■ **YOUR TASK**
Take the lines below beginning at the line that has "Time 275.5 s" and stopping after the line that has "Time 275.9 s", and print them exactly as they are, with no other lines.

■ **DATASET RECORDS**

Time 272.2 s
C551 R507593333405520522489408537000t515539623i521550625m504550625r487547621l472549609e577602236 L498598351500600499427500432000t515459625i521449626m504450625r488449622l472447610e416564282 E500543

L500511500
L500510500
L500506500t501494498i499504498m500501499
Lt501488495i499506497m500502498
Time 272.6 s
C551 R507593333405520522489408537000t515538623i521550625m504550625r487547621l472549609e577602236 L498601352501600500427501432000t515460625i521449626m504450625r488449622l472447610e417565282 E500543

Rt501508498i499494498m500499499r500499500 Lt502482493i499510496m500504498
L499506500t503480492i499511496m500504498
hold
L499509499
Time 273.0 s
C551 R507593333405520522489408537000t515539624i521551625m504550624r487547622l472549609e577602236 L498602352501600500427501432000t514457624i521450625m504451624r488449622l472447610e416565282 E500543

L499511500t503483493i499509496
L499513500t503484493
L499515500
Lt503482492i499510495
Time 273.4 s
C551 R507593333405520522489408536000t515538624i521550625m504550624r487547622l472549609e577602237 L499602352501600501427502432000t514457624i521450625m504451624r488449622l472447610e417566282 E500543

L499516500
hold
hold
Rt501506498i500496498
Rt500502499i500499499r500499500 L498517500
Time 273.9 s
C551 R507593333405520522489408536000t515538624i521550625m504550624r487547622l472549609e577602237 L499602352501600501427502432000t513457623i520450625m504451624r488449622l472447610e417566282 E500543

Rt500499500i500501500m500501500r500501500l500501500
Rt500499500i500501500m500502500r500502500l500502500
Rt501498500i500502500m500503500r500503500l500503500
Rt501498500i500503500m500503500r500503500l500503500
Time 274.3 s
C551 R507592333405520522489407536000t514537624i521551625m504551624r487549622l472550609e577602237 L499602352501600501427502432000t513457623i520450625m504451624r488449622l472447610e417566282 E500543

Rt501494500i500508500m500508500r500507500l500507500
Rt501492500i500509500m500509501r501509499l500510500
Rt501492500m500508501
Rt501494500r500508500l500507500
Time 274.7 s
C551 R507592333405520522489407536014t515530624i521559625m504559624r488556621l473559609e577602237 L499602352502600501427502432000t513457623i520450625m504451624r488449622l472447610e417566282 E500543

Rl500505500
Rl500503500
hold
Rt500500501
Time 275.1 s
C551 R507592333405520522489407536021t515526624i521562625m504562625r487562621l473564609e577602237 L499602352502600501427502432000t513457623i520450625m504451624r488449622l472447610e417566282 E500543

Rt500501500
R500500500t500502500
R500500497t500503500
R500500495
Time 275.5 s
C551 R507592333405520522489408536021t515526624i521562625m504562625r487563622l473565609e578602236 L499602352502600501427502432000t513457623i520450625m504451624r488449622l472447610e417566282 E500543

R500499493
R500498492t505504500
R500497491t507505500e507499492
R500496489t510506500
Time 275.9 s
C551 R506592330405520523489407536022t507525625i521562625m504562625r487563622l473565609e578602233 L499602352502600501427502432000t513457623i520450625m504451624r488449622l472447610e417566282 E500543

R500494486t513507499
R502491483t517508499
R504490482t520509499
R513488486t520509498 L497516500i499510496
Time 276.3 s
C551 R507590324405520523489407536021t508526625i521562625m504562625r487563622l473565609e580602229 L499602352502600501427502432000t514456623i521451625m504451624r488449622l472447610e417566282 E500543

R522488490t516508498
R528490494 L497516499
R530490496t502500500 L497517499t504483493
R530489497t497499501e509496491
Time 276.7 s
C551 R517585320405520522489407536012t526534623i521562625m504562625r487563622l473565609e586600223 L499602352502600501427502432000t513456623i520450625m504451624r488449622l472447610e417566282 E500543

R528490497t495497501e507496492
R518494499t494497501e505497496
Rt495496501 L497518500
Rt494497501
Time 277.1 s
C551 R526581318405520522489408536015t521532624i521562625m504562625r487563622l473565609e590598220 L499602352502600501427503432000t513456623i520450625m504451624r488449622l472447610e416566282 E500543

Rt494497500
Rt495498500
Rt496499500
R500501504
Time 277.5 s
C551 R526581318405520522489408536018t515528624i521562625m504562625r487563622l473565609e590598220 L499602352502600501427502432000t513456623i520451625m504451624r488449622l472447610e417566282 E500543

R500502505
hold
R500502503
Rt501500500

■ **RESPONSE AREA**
Time 275.5 s
C551 R507592333405520522489408536021t515526624i521562625m504562625r487563622l473565609e578602236 L499602352502600501427502432000t513457623i520450625m504451624r488449622l472447610e417566282 E500543

R500499493
R500498492t505504500
R500497491t507505500e507499492
R500496489t510506500
Time 275.9 s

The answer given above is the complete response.